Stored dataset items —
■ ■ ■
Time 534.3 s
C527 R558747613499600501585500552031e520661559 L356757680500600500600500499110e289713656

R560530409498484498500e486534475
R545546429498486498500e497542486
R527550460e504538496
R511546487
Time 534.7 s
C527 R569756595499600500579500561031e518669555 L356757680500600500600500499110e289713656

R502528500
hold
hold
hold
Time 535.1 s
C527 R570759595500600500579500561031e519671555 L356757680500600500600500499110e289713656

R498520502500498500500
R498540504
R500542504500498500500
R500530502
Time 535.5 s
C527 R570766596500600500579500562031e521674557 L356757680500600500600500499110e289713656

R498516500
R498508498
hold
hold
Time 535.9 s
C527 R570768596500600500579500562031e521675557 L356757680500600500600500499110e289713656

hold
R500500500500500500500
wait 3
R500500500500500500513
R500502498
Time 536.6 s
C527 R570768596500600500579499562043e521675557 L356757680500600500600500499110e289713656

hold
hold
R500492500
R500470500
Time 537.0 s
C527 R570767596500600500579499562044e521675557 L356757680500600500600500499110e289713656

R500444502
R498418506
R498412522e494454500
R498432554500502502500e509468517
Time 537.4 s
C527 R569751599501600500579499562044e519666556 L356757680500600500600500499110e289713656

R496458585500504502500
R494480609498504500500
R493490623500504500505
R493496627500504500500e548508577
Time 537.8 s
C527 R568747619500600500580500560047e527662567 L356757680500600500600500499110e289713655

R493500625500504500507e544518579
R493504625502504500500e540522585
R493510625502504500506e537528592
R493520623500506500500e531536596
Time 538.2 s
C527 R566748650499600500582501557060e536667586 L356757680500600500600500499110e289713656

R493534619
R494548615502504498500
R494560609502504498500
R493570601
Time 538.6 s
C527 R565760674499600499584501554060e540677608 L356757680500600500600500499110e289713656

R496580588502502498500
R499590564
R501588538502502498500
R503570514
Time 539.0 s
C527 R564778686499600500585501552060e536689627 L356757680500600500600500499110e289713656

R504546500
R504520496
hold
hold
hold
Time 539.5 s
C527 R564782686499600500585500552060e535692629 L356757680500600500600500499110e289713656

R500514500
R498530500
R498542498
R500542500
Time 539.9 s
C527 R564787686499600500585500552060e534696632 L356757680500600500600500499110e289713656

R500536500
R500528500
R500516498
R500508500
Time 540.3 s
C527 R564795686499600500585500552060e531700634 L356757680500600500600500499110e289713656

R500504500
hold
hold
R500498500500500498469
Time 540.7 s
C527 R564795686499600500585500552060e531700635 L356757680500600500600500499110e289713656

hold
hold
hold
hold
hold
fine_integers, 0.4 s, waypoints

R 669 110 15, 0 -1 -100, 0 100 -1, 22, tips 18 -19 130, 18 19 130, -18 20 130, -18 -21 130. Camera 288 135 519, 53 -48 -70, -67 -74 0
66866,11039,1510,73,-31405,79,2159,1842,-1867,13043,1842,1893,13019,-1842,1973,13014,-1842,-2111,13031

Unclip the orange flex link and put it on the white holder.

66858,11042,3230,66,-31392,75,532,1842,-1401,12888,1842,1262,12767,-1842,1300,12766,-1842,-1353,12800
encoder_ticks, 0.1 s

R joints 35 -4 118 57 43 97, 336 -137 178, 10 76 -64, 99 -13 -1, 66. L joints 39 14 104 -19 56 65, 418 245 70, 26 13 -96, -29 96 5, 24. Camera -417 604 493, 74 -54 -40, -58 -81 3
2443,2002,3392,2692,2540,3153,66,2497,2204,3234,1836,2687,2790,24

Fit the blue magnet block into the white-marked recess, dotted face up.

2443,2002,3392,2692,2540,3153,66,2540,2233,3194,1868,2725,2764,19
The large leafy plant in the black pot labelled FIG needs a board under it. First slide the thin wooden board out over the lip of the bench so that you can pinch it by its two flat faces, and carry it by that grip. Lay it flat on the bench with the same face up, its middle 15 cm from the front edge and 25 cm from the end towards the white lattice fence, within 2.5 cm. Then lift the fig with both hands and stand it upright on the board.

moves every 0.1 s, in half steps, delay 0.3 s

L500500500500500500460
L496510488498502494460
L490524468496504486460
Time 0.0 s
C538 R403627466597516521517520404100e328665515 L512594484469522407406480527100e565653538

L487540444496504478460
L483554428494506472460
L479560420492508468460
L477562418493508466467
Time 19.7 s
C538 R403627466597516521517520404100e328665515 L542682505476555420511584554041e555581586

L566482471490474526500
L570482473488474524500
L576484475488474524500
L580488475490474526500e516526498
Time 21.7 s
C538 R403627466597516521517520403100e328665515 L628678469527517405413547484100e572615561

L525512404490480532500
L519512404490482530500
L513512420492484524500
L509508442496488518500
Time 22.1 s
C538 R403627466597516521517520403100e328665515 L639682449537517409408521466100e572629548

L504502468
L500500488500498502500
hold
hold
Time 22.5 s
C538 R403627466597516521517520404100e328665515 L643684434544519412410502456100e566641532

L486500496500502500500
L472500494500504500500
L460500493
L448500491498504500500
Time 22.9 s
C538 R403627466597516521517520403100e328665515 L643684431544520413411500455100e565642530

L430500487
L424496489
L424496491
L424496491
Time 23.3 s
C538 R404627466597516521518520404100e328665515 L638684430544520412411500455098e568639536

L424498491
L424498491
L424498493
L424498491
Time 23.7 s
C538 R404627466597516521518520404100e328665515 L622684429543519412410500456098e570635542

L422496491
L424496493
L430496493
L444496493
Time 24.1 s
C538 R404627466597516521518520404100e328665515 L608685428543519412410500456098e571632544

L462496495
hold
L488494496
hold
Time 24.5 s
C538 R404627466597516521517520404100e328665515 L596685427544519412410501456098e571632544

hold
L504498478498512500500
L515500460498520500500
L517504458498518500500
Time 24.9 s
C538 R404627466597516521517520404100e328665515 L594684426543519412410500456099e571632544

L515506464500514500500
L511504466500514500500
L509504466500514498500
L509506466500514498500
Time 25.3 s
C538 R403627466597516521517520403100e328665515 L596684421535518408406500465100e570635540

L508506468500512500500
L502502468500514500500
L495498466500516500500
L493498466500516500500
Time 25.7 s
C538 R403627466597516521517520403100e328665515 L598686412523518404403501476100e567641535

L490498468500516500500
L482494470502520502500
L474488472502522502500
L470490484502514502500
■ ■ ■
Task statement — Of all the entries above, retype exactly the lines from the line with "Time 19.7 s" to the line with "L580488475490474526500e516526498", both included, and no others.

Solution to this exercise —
Time 19.7 s
C538 R403627466597516521517520404100e328665515 L542682505476555420511584554041e555581586

L566482471490474526500
L570482473488474524500
L576484475488474524500
L580488475490474526500e516526498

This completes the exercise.